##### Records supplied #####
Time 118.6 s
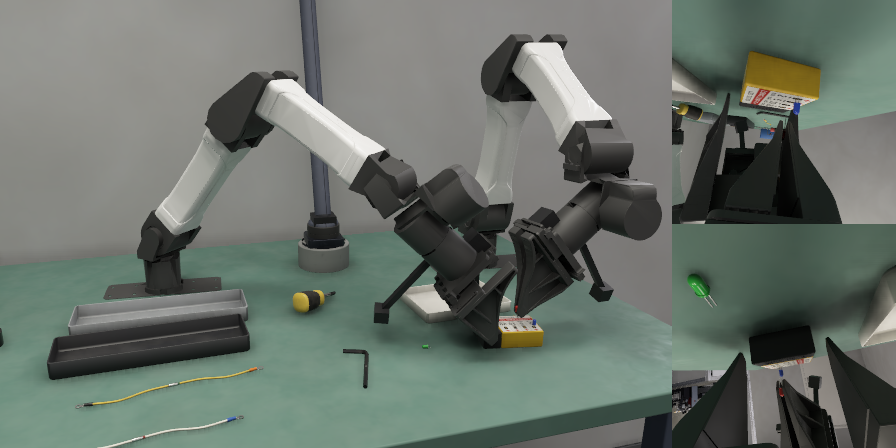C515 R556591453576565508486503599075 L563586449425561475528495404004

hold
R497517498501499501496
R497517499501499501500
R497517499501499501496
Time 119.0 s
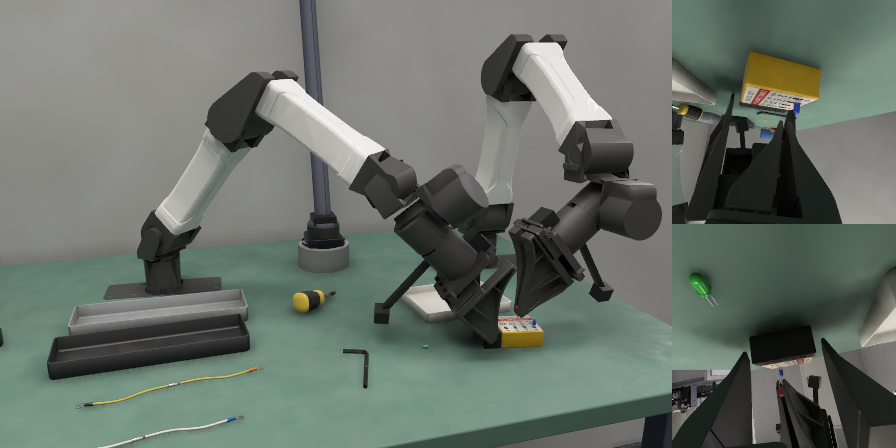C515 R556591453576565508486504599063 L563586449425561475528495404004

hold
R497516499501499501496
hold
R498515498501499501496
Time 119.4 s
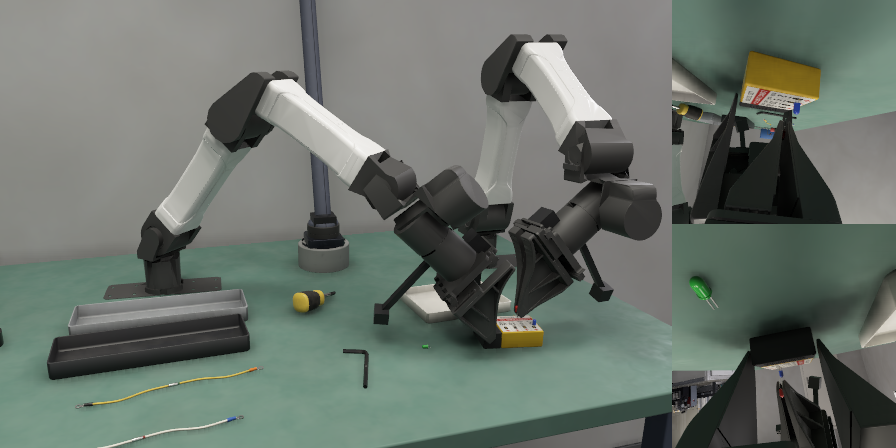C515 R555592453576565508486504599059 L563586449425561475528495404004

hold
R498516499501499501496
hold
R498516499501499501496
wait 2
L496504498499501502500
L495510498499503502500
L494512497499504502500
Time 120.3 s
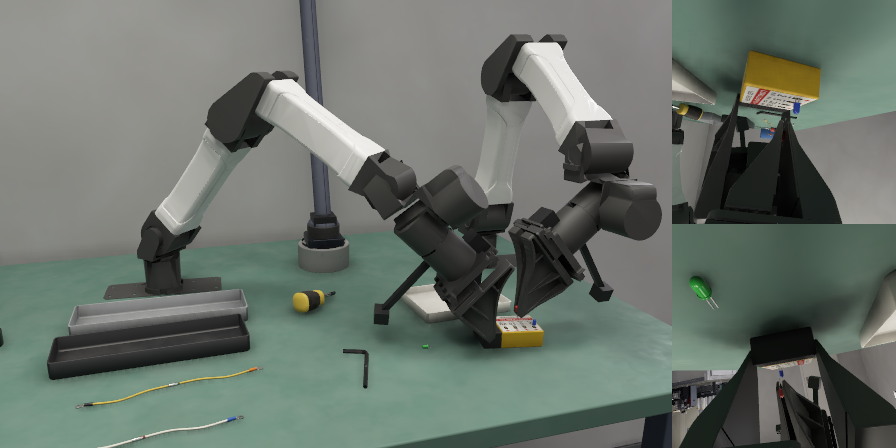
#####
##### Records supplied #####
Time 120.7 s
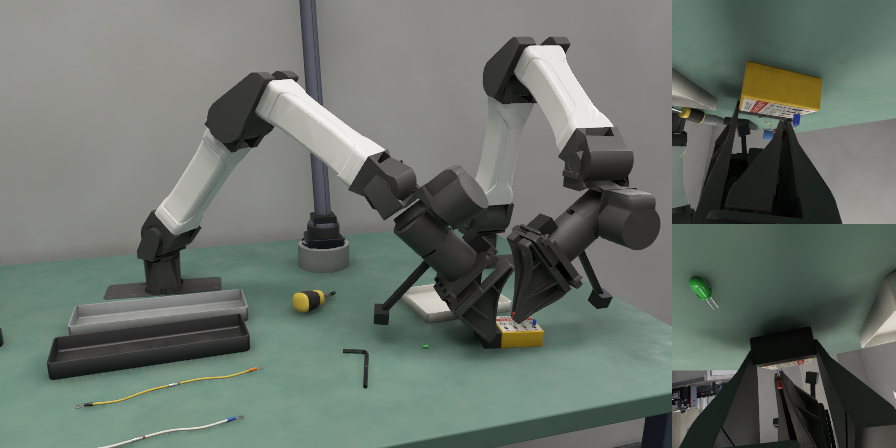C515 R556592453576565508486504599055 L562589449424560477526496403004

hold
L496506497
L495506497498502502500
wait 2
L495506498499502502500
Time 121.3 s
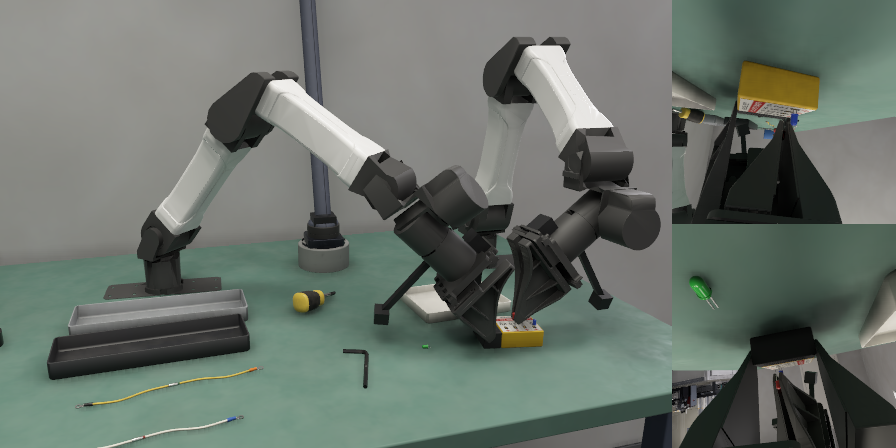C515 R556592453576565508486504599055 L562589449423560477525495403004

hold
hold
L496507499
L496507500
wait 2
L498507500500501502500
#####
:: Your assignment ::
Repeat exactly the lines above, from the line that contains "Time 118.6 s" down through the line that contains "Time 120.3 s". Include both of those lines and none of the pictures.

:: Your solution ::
Time 118.6 s
C515 R556591453576565508486503599075 L563586449425561475528495404004

hold
R497517498501499501496
R497517499501499501500
R497517499501499501496
Time 119.0 s
C515 R556591453576565508486504599063 L563586449425561475528495404004

hold
R497516499501499501496
hold
R498515498501499501496
Time 119.4 s
C515 R555592453576565508486504599059 L563586449425561475528495404004

hold
R498516499501499501496
hold
R498516499501499501496
wait 2
L496504498499501502500
L495510498499503502500
L494512497499504502500
Time 120.3 s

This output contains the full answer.